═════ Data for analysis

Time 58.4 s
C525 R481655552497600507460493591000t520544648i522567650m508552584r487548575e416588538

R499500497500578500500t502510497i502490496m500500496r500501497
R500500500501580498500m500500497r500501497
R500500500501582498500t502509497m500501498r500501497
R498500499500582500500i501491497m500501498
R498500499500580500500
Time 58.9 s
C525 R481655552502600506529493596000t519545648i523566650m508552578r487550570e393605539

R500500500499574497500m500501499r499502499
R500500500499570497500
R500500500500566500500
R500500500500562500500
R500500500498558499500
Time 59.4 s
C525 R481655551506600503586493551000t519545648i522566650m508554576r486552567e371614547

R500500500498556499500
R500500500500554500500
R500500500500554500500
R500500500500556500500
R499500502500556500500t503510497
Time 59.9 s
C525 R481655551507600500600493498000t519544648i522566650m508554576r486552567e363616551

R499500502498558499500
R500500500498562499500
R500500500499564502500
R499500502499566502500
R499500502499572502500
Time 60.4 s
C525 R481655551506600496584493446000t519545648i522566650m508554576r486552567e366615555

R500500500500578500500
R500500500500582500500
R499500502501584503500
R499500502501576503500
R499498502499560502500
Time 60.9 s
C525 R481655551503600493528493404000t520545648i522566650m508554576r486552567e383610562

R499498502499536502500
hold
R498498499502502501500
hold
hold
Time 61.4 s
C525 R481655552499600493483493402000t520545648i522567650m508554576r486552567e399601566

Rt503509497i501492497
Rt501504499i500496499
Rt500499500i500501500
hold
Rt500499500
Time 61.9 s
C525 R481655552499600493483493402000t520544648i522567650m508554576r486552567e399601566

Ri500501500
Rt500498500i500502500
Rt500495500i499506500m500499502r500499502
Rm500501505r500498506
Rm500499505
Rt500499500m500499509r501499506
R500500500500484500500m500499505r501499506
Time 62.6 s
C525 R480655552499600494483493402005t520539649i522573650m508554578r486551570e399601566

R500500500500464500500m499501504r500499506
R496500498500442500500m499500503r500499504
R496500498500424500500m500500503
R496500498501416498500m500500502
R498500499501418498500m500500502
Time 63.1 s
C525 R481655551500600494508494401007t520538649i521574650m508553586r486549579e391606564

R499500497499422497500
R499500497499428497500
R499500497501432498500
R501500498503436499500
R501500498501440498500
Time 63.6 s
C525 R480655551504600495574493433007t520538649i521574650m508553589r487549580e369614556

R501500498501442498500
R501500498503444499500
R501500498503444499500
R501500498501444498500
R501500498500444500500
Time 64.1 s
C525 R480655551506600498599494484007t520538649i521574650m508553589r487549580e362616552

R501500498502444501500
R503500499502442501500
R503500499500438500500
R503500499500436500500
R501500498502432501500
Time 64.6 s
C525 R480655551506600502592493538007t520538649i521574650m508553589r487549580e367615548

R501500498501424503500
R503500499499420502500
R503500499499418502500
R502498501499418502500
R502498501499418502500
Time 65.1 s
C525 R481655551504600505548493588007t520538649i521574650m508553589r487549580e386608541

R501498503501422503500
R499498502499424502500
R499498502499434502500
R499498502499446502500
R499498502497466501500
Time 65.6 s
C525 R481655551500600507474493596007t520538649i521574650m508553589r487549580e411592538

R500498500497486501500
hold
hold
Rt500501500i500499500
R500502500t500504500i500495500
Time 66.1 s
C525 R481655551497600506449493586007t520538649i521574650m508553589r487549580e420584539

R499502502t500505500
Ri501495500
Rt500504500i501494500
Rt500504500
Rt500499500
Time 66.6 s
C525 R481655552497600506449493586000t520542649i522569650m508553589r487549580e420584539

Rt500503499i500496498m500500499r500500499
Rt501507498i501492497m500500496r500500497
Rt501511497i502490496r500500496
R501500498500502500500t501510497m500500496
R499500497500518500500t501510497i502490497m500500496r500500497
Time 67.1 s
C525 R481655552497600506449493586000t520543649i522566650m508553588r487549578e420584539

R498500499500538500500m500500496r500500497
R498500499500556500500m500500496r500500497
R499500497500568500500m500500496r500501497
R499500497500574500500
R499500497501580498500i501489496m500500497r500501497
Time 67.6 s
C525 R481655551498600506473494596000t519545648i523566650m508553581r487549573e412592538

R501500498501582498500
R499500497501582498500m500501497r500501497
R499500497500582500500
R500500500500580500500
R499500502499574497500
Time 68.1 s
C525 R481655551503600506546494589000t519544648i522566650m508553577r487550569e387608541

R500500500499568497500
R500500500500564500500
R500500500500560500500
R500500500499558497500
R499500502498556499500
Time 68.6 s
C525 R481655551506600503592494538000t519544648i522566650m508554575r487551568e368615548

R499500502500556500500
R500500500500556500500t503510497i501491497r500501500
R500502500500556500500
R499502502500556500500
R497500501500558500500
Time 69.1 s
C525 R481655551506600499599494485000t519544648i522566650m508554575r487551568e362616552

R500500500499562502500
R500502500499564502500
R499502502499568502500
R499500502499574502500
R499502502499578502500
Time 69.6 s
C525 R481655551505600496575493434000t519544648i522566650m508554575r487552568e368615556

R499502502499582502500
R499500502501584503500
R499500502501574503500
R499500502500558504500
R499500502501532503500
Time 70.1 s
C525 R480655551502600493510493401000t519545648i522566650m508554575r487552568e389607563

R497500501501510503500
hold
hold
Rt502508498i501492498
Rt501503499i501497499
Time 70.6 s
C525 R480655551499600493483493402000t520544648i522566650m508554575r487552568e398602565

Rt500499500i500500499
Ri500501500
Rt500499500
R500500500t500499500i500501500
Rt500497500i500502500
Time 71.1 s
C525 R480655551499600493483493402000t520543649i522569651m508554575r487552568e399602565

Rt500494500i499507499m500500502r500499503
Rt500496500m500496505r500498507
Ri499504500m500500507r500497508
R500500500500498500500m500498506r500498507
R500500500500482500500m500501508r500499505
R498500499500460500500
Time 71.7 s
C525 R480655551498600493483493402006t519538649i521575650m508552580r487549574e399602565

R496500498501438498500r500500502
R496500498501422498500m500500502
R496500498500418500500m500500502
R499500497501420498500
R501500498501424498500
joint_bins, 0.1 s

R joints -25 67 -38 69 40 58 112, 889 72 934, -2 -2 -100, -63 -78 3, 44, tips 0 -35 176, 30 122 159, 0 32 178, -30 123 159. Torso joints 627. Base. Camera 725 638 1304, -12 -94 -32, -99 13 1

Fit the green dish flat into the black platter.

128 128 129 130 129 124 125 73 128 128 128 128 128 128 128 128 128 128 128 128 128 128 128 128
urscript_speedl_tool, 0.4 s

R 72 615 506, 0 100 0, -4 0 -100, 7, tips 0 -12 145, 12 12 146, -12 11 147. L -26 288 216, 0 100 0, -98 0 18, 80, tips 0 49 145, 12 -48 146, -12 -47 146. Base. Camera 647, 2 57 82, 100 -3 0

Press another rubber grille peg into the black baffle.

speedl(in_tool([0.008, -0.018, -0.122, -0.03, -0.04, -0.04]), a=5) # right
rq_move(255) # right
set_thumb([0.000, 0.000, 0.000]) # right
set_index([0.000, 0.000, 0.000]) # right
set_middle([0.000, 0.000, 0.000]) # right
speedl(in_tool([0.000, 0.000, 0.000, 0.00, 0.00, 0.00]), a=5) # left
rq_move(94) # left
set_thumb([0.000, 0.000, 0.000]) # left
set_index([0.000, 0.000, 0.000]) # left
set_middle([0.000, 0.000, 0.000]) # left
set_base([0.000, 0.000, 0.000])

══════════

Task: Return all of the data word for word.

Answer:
Time 58.4 s
C525 R481655552497600507460493591000t520544648i522567650m508552584r487548575e416588538

R499500497500578500500t502510497i502490496m500500496r500501497
R500500500501580498500m500500497r500501497
R500500500501582498500t502509497m500501498r500501497
R498500499500582500500i501491497m500501498
R498500499500580500500
Time 58.9 s
C525 R481655552502600506529493596000t519545648i523566650m508552578r487550570e393605539

R500500500499574497500m500501499r499502499
R500500500499570497500
R500500500500566500500
R500500500500562500500
R500500500498558499500
Time 59.4 s
C525 R481655551506600503586493551000t519545648i522566650m508554576r486552567e371614547

R500500500498556499500
R500500500500554500500
R500500500500554500500
R500500500500556500500
R499500502500556500500t503510497
Time 59.9 s
C525 R481655551507600500600493498000t519544648i522566650m508554576r486552567e363616551

R499500502498558499500
R500500500498562499500
R500500500499564502500
R499500502499566502500
R499500502499572502500
Time 60.4 s
C525 R481655551506600496584493446000t519545648i522566650m508554576r486552567e366615555

R500500500500578500500
R500500500500582500500
R499500502501584503500
R499500502501576503500
R499498502499560502500
Time 60.9 s
C525 R481655551503600493528493404000t520545648i522566650m508554576r486552567e383610562

R499498502499536502500
hold
R498498499502502501500
hold
hold
Time 61.4 s
C525 R481655552499600493483493402000t520545648i522567650m508554576r486552567e399601566

Rt503509497i501492497
Rt501504499i500496499
Rt500499500i500501500
hold
Rt500499500
Time 61.9 s
C525 R481655552499600493483493402000t520544648i522567650m508554576r486552567e399601566

Ri500501500
Rt500498500i500502500
Rt500495500i499506500m500499502r500499502
Rm500501505r500498506
Rm500499505
Rt500499500m500499509r501499506
R500500500500484500500m500499505r501499506
Time 62.6 s
C525 R480655552499600494483493402005t520539649i522573650m508554578r486551570e399601566

R500500500500464500500m499501504r500499506
R496500498500442500500m499500503r500499504
R496500498500424500500m500500503
R496500498501416498500m500500502
R498500499501418498500m500500502
Time 63.1 s
C525 R481655551500600494508494401007t520538649i521574650m508553586r486549579e391606564

R499500497499422497500
R499500497499428497500
R499500497501432498500
R501500498503436499500
R501500498501440498500
Time 63.6 s
C525 R480655551504600495574493433007t520538649i521574650m508553589r487549580e369614556

R501500498501442498500
R501500498503444499500
R501500498503444499500
R501500498501444498500
R501500498500444500500
Time 64.1 s
C525 R480655551506600498599494484007t520538649i521574650m508553589r487549580e362616552

R501500498502444501500
R503500499502442501500
R503500499500438500500
R503500499500436500500
R501500498502432501500
Time 64.6 s
C525 R480655551506600502592493538007t520538649i521574650m508553589r487549580e367615548

R501500498501424503500
R503500499499420502500
R503500499499418502500
R502498501499418502500
R502498501499418502500
Time 65.1 s
C525 R481655551504600505548493588007t520538649i521574650m508553589r487549580e386608541

R501498503501422503500
R499498502499424502500
R499498502499434502500
R499498502499446502500
R499498502497466501500
Time 65.6 s
C525 R481655551500600507474493596007t520538649i521574650m508553589r487549580e411592538

R500498500497486501500
hold
hold
Rt500501500i500499500
R500502500t500504500i500495500
Time 66.1 s
C525 R481655551497600506449493586007t520538649i521574650m508553589r487549580e420584539

R499502502t500505500
Ri501495500
Rt500504500i501494500
Rt500504500
Rt500499500
Time 66.6 s
C525 R481655552497600506449493586000t520542649i522569650m508553589r487549580e420584539

Rt500503499i500496498m500500499r500500499
Rt501507498i501492497m500500496r500500497
Rt501511497i502490496r500500496
R501500498500502500500t501510497m500500496
R499500497500518500500t501510497i502490497m500500496r500500497
Time 67.1 s
C525 R481655552497600506449493586000t520543649i522566650m508553588r487549578e420584539

R498500499500538500500m500500496r500500497
R498500499500556500500m500500496r500500497
R499500497500568500500m500500496r500501497
R499500497500574500500
R499500497501580498500i501489496m500500497r500501497
Time 67.6 s
C525 R481655551498600506473494596000t519545648i523566650m508553581r487549573e412592538

R501500498501582498500
R499500497501582498500m500501497r500501497
R499500497500582500500
R500500500500580500500
R499500502499574497500
Time 68.1 s
C525 R481655551503600506546494589000t519544648i522566650m508553577r487550569e387608541

R500500500499568497500
R500500500500564500500
R500500500500560500500
R500500500499558497500
R499500502498556499500
Time 68.6 s
C525 R481655551506600503592494538000t519544648i522566650m508554575r487551568e368615548

R499500502500556500500
R500500500500556500500t503510497i501491497r500501500
R500502500500556500500
R499502502500556500500
R497500501500558500500
Time 69.1 s
C525 R481655551506600499599494485000t519544648i522566650m508554575r487551568e362616552

R500500500499562502500
R500502500499564502500
R499502502499568502500
R499500502499574502500
R499502502499578502500
Time 69.6 s
C525 R481655551505600496575493434000t519544648i522566650m508554575r487552568e368615556

R499502502499582502500
R499500502501584503500
R499500502501574503500
R499500502500558504500
R499500502501532503500
Time 70.1 s
C525 R480655551502600493510493401000t519545648i522566650m508554575r487552568e389607563

R497500501501510503500
hold
hold
Rt502508498i501492498
Rt501503499i501497499
Time 70.6 s
C525 R480655551499600493483493402000t520544648i522566650m508554575r487552568e398602565

Rt500499500i500500499
Ri500501500
Rt500499500
R500500500t500499500i500501500
Rt500497500i500502500
Time 71.1 s
C525 R480655551499600493483493402000t520543649i522569651m508554575r487552568e399602565

Rt500494500i499507499m500500502r500499503
Rt500496500m500496505r500498507
Ri499504500m500500507r500497508
R500500500500498500500m500498506r500498507
R500500500500482500500m500501508r500499505
R498500499500460500500
Time 71.7 s
C525 R480655551498600493483493402006t519538649i521575650m508552580r487549574e399602565

R496500498501438498500r500500502
R496500498501422498500m500500502
R496500498500418500500m500500502
R499500497501420498500
R501500498501424498500
joint_bins, 0.1 s

R joints -25 67 -38 69 40 58 112, 889 72 934, -2 -2 -100, -63 -78 3, 44, tips 0 -35 176, 30 122 159, 0 32 178, -30 123 159. Torso joints 627. Base. Camera 725 638 1304, -12 -94 -32, -99 13 1

Fit the green dish flat into the black platter.

128 128 129 130 129 124 125 73 128 128 128 128 128 128 128 128 128 128 128 128 128 128 128 128
urscript_speedl_tool, 0.4 s

R 72 615 506, 0 100 0, -4 0 -100, 7, tips 0 -12 145, 12 12 146, -12 11 147. L -26 288 216, 0 100 0, -98 0 18, 80, tips 0 49 145, 12 -48 146, -12 -47 146. Base. Camera 647, 2 57 82, 100 -3 0

Press another rubber grille peg into the black baffle.

speedl(in_tool([0.008, -0.018, -0.122, -0.03, -0.04, -0.04]), a=5) # right
rq_move(255) # right
set_thumb([0.000, 0.000, 0.000]) # right
set_index([0.000, 0.000, 0.000]) # right
set_middle([0.000, 0.000, 0.000]) # right
speedl(in_tool([0.000, 0.000, 0.000, 0.00, 0.00, 0.00]), a=5) # left
rq_move(94) # left
set_thumb([0.000, 0.000, 0.000]) # left
set_index([0.000, 0.000, 0.000]) # left
set_middle([0.000, 0.000, 0.000]) # left
set_base([0.000, 0.000, 0.000])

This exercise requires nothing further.